Market getting hit a bit here at 3:15PM due to Meredith Whitney ( the banking analyst ) talking about how the earnings power of the banks has been dramatically reduced (as well as asset value ) and how most are trading at 2x tangible book value. She says that they are "manufacturing" earnings and their earnings are very low quality . . . still sitting on toxic "rotting" assets. People buying the banking stocks at these prices ( JPM at 30x EPS ) will be in for a rude surprise. Right now, she wants to be short consumer retail stocks . . . Banking share might be able to hang on for another quarter or so, she says.

On CNBC.
 
Interesting reading from Barry Ritholtz:

http://www.ritholtz.com/blog/2009/04/great-depression-rallies/

Analysis of "Great Depression" bear market rallies . . .

Richard Russell (Dow Theory Letters): Are we in a bear market rally or a new bull market?
“(1) The market turned up in a V-shaped reversal off the March 9 low. However, almost all bull markets start with a period of accumulation. This entails a sideways move, sometimes taking weeks or even months. Or it may require a non-confirmation of the Averages as per December 1974. At the March low, we saw neither - no indication of accumulation. And that bothers me.

“(2) At the March lows, we did not see the ‘great values’ that usually accompany major bear market bottoms (i.e. P/E’s in the 5-8 area, average dividend yields of 5-6%).

“(3) The market was severely oversold at the March lows, a condition that often sets off a ‘relief’ (‘let off the pressure’) rally. The advance was probably triggered by the severely oversold condition of the market.

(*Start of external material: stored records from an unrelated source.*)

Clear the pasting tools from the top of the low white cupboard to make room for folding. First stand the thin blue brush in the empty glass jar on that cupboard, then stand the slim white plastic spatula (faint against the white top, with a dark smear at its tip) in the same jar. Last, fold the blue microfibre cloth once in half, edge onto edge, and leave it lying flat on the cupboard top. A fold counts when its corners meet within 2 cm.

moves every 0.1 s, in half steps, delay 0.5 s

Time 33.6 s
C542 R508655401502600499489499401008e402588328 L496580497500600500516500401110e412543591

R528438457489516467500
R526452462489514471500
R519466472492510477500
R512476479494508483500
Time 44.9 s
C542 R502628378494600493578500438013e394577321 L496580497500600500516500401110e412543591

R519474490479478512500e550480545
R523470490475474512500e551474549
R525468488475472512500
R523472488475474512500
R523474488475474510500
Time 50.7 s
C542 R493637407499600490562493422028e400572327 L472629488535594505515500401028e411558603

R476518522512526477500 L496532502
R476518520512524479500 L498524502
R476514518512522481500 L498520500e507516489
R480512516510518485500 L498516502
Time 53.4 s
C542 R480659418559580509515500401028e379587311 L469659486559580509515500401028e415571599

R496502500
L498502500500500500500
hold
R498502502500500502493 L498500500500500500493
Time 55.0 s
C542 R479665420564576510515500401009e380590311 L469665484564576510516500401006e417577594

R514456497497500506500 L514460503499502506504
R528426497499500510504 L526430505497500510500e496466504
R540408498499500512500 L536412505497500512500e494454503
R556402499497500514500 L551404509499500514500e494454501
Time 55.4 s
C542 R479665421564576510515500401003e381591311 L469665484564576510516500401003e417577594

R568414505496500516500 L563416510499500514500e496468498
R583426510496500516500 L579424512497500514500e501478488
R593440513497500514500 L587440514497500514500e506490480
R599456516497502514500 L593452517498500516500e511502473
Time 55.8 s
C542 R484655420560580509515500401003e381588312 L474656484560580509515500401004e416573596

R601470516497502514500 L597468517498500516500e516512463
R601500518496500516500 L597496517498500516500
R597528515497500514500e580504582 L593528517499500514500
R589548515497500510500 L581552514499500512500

“(4) The one thing a money-manager cannot afford to do is be on the sidelines during ‘what could be’ a major rally. Once the market started up from the March 9 low, many money managers leaped in. The big short positions were immediately squeezed. The rise became a momentum advance. Retail buyers moved in, many trying to retrieve some of their brutal losses.

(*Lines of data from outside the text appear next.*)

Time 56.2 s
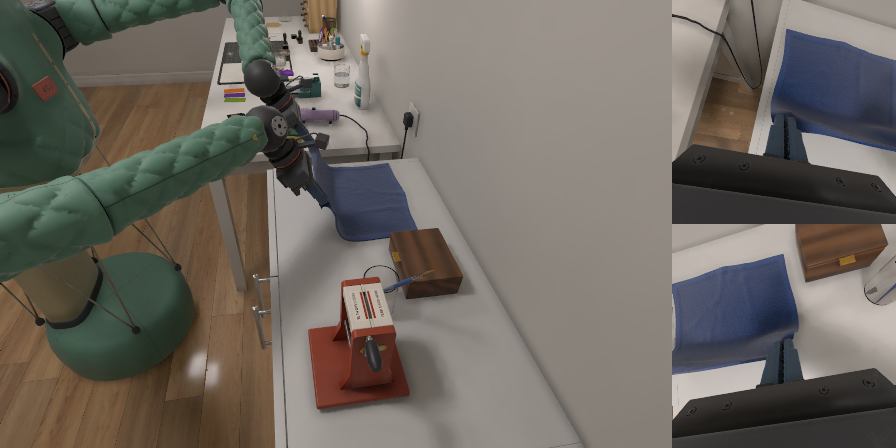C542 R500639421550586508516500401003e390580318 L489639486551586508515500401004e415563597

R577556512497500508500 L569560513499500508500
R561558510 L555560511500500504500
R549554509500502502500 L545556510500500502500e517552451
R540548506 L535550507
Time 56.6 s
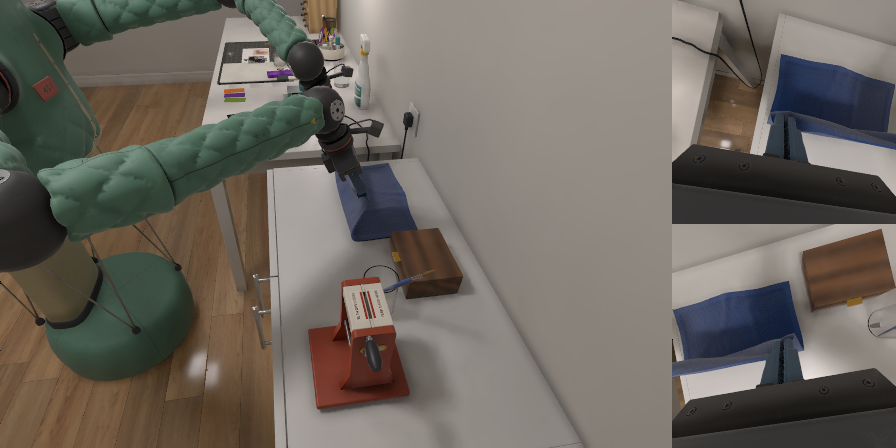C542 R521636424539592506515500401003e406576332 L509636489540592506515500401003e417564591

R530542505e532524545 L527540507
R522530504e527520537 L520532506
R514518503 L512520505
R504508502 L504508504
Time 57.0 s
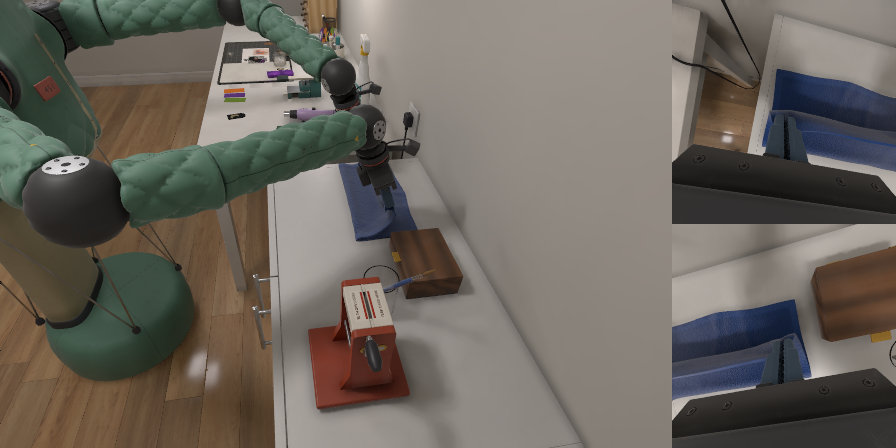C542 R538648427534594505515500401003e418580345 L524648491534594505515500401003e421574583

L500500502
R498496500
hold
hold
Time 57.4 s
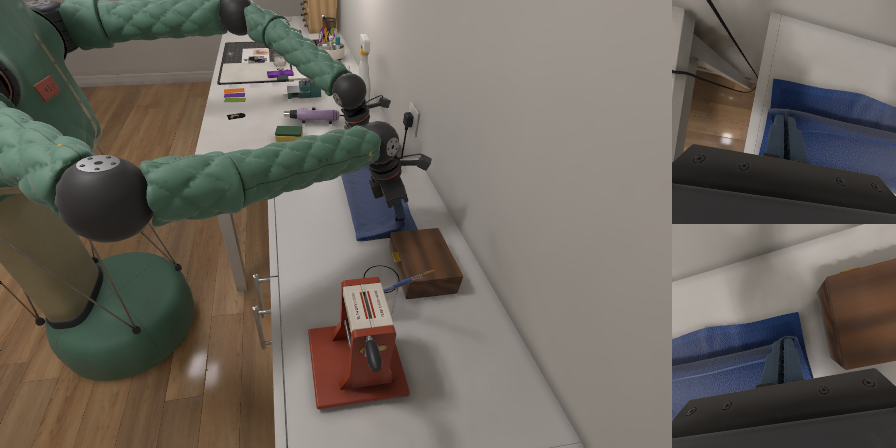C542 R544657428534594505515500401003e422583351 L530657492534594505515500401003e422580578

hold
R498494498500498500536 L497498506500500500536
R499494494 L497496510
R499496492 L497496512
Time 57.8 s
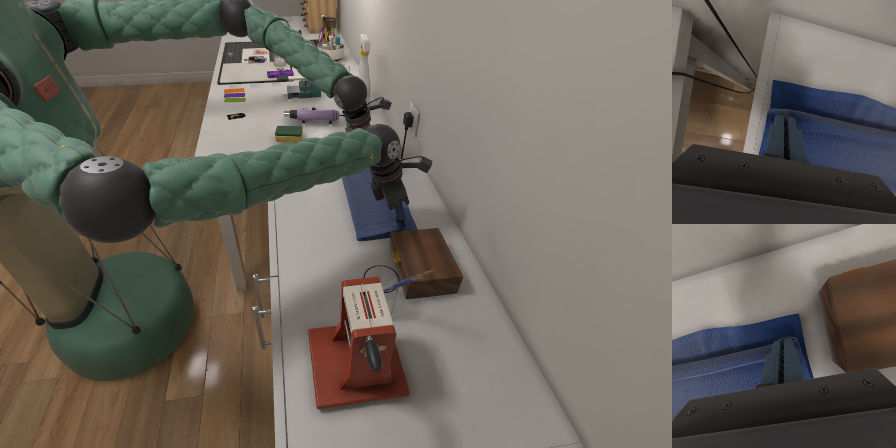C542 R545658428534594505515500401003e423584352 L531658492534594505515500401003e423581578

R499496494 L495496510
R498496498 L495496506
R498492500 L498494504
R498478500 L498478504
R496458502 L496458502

“(5) The rally moved up ‘too fast’ - action more typical of a bear market rally than the slow, plodding rise that is characteristic of the advance in a new bull market.

“(6) Two groups that led the rally were Financials and Consumer Cyclicals. Interestingly, these two groups contained respectively 5 billion and 2.7 billion shares sold short. This suggests strongly that a significant part of the rally was fired up by short-covering in these two groups (thanks Alan Abelson for this information).

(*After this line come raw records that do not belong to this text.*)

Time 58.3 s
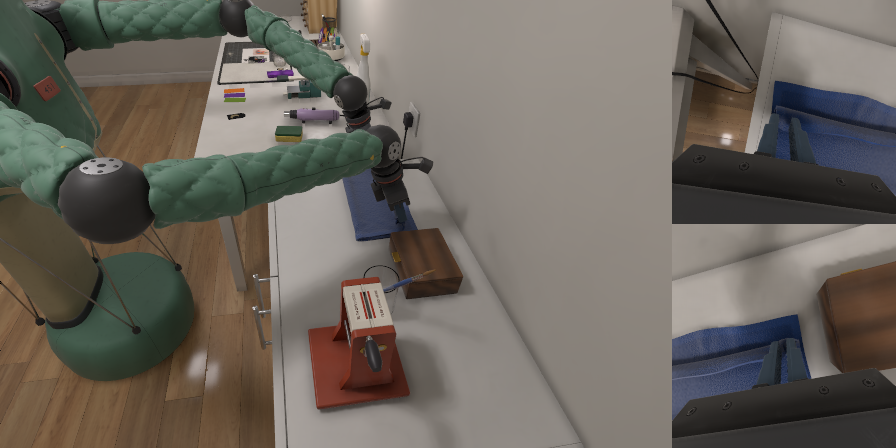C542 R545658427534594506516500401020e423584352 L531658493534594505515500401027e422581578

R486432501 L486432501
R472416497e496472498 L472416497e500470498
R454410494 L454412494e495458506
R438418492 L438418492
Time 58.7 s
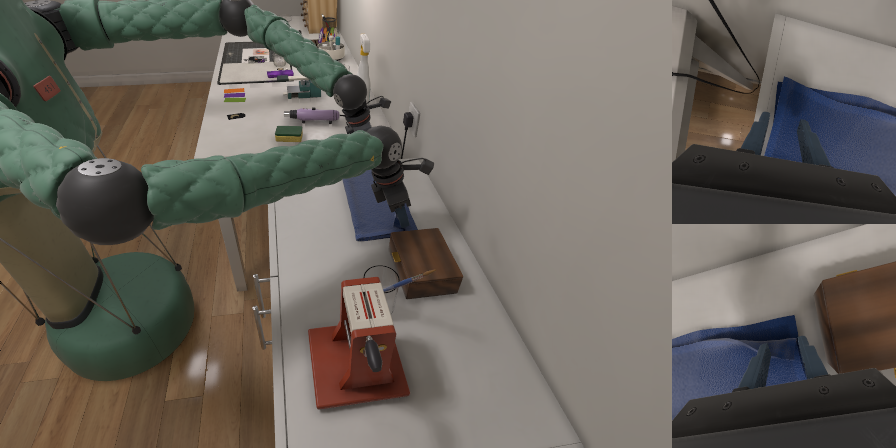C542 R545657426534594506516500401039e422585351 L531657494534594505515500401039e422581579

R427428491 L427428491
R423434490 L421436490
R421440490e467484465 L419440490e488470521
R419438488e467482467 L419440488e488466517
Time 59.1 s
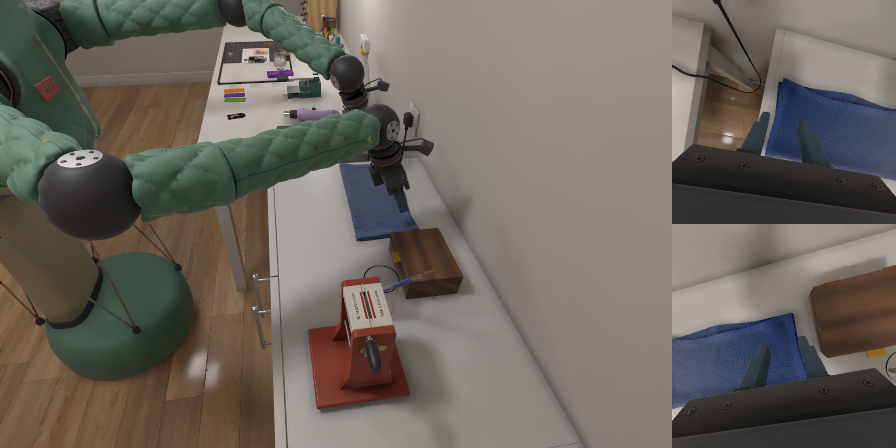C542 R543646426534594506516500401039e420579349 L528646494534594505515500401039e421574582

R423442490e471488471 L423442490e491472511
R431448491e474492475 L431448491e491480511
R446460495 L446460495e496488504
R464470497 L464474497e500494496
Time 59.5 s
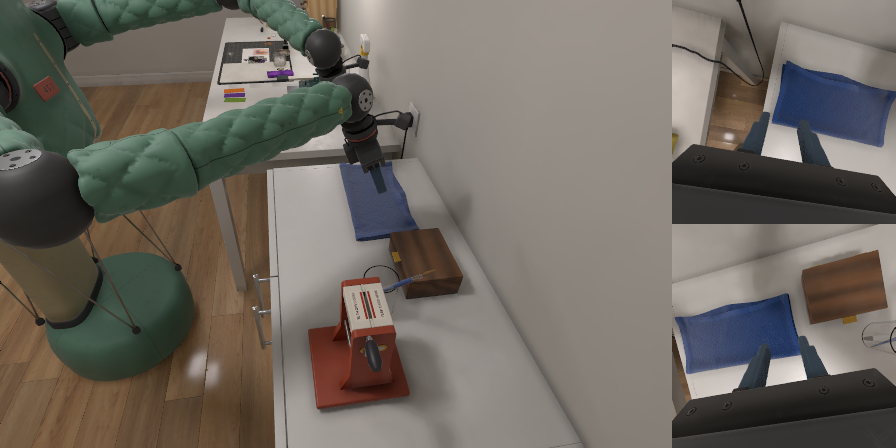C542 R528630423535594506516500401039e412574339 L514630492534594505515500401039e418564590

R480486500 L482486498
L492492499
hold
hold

“(7) Many investors and analysts turned optimistic after the market had rallied for only a few weeks. At true bear market bottoms, investors remain stubbornly sceptical or bearish for months after the bottom. Remembering 1974, people were actually angry when I turned bullish at the bottom. I was receiving hate letters and subscription cancellations.

“All of the above have kept me skeptical and cautious about this rally.”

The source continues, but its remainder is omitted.